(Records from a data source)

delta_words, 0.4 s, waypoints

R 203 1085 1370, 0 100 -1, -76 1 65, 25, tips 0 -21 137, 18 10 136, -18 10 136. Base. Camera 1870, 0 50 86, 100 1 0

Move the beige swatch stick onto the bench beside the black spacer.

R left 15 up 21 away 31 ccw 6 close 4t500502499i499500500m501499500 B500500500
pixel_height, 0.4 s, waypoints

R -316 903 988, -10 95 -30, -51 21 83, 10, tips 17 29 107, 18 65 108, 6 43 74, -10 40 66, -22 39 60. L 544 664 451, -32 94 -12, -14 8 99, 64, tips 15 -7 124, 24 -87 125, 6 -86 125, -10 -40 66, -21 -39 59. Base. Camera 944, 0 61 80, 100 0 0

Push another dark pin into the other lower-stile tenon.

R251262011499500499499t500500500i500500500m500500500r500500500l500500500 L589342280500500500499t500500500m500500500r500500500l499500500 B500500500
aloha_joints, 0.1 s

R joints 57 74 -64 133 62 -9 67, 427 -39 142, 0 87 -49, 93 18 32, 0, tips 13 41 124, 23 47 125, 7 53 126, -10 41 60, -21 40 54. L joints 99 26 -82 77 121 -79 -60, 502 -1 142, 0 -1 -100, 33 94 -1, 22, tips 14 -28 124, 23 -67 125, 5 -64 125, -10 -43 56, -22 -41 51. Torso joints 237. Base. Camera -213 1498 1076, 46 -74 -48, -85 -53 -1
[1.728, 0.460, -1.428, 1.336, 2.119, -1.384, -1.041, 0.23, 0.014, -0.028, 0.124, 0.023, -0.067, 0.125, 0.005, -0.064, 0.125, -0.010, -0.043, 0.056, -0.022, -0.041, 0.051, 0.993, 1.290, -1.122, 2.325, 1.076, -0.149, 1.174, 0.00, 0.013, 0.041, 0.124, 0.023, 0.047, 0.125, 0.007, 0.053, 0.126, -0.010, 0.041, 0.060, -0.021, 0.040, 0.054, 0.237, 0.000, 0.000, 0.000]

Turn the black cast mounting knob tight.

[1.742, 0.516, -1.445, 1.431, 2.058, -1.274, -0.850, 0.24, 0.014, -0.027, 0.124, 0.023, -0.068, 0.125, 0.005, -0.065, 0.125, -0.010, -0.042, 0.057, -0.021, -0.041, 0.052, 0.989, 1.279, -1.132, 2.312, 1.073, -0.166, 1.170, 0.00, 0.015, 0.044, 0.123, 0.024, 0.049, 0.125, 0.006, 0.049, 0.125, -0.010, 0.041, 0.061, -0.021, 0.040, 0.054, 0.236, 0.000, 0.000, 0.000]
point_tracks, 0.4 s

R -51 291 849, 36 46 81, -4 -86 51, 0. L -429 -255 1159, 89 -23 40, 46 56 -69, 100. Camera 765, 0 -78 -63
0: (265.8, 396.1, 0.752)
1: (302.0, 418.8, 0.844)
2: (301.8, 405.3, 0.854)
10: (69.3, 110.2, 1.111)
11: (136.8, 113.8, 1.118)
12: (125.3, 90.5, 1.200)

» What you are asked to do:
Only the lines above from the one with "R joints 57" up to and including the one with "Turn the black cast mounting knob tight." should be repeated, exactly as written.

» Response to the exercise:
R joints 57 74 -64 133 62 -9 67, 427 -39 142, 0 87 -49, 93 18 32, 0, tips 13 41 124, 23 47 125, 7 53 126, -10 41 60, -21 40 54. L joints 99 26 -82 77 121 -79 -60, 502 -1 142, 0 -1 -100, 33 94 -1, 22, tips 14 -28 124, 23 -67 125, 5 -64 125, -10 -43 56, -22 -41 51. Torso joints 237. Base. Camera -213 1498 1076, 46 -74 -48, -85 -53 -1
[1.728, 0.460, -1.428, 1.336, 2.119, -1.384, -1.041, 0.23, 0.014, -0.028, 0.124, 0.023, -0.067, 0.125, 0.005, -0.064, 0.125, -0.010, -0.043, 0.056, -0.022, -0.041, 0.051, 0.993, 1.290, -1.122, 2.325, 1.076, -0.149, 1.174, 0.00, 0.013, 0.041, 0.124, 0.023, 0.047, 0.125, 0.007, 0.053, 0.126, -0.010, 0.041, 0.060, -0.021, 0.040, 0.054, 0.237, 0.000, 0.000, 0.000]

Turn the black cast mounting knob tight.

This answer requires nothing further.